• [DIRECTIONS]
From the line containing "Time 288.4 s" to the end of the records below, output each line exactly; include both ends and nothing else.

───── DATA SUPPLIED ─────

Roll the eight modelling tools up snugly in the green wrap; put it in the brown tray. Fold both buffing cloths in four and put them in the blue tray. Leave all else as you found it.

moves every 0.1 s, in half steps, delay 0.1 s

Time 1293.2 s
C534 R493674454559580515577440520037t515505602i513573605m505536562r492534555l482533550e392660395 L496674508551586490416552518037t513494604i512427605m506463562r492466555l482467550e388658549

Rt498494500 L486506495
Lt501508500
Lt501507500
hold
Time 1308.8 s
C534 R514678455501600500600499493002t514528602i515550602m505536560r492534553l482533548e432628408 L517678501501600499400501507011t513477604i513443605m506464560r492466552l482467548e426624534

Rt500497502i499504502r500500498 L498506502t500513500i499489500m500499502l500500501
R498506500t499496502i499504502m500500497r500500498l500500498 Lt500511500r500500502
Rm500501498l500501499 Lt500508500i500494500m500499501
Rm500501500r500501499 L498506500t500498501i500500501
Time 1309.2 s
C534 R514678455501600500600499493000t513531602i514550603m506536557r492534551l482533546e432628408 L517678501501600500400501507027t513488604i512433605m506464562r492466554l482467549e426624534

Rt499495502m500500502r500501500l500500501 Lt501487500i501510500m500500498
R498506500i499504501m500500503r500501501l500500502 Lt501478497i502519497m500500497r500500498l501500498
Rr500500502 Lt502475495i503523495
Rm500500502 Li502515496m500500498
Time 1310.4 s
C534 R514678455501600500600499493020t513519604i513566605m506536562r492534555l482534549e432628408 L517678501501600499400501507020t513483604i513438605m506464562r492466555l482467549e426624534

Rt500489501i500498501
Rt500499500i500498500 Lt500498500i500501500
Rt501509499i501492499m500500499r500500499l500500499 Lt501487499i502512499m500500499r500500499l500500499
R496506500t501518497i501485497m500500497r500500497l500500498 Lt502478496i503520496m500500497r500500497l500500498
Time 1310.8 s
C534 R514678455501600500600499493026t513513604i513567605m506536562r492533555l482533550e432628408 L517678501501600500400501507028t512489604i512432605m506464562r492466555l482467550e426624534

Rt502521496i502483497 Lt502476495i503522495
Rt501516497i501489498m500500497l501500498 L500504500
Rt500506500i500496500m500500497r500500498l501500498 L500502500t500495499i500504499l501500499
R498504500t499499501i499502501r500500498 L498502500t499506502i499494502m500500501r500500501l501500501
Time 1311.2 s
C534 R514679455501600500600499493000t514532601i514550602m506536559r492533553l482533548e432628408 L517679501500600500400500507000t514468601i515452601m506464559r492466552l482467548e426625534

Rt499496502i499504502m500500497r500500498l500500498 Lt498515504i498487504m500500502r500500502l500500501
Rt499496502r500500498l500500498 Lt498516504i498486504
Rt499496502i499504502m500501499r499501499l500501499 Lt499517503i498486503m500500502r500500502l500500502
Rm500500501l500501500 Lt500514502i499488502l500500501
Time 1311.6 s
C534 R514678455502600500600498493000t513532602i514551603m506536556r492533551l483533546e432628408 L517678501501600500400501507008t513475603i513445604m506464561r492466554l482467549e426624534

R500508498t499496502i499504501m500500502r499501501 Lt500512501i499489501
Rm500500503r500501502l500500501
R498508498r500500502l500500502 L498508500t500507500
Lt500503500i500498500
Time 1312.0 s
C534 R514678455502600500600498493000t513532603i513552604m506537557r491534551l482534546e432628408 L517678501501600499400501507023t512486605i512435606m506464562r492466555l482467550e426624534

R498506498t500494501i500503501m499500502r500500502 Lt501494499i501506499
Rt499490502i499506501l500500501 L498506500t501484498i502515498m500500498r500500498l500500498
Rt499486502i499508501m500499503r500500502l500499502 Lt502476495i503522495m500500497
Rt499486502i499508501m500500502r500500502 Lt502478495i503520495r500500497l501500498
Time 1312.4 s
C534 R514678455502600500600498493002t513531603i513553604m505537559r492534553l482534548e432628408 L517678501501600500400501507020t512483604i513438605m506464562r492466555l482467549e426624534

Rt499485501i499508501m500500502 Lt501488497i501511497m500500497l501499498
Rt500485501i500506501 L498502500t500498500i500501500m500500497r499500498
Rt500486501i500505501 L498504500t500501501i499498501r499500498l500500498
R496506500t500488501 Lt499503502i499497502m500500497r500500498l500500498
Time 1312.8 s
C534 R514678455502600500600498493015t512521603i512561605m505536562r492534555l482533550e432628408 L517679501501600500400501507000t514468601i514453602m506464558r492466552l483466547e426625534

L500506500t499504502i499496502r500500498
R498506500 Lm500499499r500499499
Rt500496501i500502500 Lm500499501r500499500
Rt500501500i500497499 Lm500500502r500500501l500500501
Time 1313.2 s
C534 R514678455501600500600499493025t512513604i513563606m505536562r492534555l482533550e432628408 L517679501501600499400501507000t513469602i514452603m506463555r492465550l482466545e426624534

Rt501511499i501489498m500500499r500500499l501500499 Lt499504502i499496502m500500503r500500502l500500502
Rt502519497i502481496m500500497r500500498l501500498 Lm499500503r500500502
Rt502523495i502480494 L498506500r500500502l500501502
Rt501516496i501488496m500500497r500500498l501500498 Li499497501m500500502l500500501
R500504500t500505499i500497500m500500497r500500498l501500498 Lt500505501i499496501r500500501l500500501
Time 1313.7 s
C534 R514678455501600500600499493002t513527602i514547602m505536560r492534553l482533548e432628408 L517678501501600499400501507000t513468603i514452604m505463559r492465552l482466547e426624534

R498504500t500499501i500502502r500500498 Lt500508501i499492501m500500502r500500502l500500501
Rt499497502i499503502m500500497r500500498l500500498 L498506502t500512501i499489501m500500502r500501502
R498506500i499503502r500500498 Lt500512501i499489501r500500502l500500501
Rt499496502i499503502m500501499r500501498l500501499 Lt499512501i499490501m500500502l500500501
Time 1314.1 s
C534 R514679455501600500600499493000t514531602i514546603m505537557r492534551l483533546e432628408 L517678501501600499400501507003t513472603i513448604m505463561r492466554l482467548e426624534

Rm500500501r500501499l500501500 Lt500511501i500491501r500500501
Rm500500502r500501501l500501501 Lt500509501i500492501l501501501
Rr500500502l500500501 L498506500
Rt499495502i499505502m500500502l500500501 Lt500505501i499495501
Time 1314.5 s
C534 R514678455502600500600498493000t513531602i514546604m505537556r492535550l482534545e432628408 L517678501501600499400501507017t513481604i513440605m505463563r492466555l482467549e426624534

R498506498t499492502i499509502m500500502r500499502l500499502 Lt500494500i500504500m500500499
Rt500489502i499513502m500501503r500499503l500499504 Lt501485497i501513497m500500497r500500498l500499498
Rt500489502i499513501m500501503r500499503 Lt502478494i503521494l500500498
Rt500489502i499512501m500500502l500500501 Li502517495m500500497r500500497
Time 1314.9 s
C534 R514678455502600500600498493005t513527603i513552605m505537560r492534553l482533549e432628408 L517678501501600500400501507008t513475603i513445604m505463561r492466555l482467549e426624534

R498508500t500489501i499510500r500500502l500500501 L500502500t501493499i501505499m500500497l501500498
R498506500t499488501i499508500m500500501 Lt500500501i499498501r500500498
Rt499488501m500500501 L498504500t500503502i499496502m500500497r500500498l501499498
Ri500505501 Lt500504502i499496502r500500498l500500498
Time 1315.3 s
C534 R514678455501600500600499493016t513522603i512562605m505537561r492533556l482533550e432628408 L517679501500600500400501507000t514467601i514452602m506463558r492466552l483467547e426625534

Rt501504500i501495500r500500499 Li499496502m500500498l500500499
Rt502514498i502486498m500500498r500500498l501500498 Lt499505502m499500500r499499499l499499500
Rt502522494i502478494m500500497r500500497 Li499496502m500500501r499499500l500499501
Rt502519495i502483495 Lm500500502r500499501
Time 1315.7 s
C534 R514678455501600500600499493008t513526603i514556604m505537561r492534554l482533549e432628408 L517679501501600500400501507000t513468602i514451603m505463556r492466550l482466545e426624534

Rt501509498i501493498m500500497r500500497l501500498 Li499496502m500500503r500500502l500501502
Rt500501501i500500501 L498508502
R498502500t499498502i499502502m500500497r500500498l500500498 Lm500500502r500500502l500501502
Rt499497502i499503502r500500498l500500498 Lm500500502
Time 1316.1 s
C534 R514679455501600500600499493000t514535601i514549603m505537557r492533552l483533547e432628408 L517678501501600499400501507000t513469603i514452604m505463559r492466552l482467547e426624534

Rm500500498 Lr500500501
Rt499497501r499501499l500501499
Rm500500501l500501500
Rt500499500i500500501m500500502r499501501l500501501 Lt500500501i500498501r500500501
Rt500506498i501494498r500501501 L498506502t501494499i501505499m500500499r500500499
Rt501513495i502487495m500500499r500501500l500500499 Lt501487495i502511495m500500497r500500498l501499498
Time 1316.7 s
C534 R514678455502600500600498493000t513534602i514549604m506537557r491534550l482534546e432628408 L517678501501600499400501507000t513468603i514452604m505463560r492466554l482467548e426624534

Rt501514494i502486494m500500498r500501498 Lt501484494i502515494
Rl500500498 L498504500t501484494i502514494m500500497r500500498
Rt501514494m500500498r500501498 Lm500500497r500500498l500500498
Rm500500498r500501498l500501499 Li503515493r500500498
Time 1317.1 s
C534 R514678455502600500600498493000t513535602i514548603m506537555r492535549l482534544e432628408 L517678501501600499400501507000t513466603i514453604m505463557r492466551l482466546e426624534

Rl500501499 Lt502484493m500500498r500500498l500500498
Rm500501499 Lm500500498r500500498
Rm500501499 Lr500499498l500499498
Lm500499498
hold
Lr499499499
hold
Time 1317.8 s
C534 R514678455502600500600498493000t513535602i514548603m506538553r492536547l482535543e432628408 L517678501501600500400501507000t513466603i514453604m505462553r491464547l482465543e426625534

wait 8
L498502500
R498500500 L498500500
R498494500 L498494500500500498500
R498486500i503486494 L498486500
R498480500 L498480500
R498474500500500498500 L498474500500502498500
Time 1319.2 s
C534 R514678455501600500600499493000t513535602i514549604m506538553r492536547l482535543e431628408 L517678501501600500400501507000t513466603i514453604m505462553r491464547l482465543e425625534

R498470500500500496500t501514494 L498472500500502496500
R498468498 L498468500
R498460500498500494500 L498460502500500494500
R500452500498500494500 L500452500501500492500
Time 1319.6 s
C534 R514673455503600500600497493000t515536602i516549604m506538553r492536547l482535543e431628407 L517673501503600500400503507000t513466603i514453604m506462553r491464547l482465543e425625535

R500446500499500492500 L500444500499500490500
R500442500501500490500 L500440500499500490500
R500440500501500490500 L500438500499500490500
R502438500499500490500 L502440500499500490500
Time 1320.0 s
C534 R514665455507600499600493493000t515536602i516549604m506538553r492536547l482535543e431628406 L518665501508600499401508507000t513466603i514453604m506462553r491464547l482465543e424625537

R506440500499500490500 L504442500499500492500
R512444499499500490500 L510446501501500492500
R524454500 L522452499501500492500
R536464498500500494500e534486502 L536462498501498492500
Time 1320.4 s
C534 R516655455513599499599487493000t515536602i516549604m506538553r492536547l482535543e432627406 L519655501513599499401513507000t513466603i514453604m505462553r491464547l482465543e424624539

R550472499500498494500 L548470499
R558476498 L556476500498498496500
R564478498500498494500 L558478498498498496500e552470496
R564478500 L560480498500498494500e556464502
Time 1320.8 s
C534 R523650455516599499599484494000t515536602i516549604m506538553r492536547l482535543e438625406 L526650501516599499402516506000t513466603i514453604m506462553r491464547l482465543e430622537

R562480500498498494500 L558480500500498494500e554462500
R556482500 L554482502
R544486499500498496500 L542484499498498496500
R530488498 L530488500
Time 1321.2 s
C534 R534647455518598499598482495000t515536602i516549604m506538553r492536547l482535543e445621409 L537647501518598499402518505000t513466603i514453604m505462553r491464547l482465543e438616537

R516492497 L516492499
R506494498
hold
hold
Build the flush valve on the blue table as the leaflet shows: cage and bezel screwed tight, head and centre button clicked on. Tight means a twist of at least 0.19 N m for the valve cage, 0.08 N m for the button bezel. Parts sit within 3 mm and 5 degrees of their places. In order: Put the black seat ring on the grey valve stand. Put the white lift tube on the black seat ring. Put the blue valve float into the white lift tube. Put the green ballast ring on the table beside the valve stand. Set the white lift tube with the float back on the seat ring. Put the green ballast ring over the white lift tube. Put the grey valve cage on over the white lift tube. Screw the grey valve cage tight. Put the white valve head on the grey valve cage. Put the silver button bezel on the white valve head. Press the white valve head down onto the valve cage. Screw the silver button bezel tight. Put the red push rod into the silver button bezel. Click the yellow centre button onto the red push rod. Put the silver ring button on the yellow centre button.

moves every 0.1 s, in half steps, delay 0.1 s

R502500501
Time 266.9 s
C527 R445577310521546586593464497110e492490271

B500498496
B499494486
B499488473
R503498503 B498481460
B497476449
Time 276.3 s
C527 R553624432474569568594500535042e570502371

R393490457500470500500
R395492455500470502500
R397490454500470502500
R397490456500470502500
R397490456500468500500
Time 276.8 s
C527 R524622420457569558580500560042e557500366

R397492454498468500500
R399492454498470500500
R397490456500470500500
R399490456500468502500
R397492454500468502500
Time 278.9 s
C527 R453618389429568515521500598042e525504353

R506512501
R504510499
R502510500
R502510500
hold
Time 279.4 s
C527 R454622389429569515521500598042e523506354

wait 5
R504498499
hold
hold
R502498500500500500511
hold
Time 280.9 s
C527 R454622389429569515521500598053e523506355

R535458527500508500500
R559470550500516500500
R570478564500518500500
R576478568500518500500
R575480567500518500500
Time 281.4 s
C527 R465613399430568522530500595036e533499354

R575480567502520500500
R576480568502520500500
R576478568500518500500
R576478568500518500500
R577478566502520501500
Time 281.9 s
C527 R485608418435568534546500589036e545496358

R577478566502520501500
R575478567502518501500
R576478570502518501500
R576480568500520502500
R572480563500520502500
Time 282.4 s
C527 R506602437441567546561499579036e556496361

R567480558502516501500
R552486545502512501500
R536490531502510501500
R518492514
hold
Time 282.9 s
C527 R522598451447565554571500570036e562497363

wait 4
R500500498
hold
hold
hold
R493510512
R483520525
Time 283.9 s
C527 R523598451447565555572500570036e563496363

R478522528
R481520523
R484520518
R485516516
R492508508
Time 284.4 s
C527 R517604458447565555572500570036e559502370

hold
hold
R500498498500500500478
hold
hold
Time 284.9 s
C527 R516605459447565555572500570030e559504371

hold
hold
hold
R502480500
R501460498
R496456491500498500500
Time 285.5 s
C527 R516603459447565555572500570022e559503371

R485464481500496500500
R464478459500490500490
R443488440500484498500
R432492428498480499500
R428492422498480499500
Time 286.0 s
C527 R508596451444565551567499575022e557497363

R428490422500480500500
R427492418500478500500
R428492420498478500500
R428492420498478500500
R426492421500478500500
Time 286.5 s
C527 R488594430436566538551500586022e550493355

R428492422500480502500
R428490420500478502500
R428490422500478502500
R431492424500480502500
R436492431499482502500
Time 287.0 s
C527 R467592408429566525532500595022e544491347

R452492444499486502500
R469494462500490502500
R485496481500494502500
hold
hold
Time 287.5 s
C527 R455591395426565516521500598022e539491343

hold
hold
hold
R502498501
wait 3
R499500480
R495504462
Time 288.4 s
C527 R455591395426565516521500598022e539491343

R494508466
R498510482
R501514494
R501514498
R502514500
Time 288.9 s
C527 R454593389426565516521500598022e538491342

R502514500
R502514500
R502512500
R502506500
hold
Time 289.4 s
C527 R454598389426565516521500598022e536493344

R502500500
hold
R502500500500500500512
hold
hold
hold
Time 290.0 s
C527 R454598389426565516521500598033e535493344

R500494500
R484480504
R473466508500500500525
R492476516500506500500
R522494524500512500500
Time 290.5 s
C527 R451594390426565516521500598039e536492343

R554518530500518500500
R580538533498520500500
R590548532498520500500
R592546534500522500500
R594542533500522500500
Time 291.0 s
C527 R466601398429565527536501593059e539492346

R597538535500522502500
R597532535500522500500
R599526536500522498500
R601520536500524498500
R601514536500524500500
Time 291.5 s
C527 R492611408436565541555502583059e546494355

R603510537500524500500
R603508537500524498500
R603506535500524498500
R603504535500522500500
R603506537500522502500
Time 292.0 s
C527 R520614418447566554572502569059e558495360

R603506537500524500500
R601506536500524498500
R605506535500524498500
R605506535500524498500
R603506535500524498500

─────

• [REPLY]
Time 288.4 s
C527 R455591395426565516521500598022e539491343

R494508466
R498510482
R501514494
R501514498
R502514500
Time 288.9 s
C527 R454593389426565516521500598022e538491342

R502514500
R502514500
R502512500
R502506500
hold
Time 289.4 s
C527 R454598389426565516521500598022e536493344

R502500500
hold
R502500500500500500512
hold
hold
hold
Time 290.0 s
C527 R454598389426565516521500598033e535493344

R500494500
R484480504
R473466508500500500525
R492476516500506500500
R522494524500512500500
Time 290.5 s
C527 R451594390426565516521500598039e536492343

R554518530500518500500
R580538533498520500500
R590548532498520500500
R592546534500522500500
R594542533500522500500
Time 291.0 s
C527 R466601398429565527536501593059e539492346

R597538535500522502500
R597532535500522500500
R599526536500522498500
R601520536500524498500
R601514536500524500500
Time 291.5 s
C527 R492611408436565541555502583059e546494355

R603510537500524500500
R603508537500524498500
R603506535500524498500
R603504535500522500500
R603506537500522502500
Time 292.0 s
C527 R520614418447566554572502569059e558495360

R603506537500524500500
R601506536500524498500
R605506535500524498500
R605506535500524498500
R603506535500524498500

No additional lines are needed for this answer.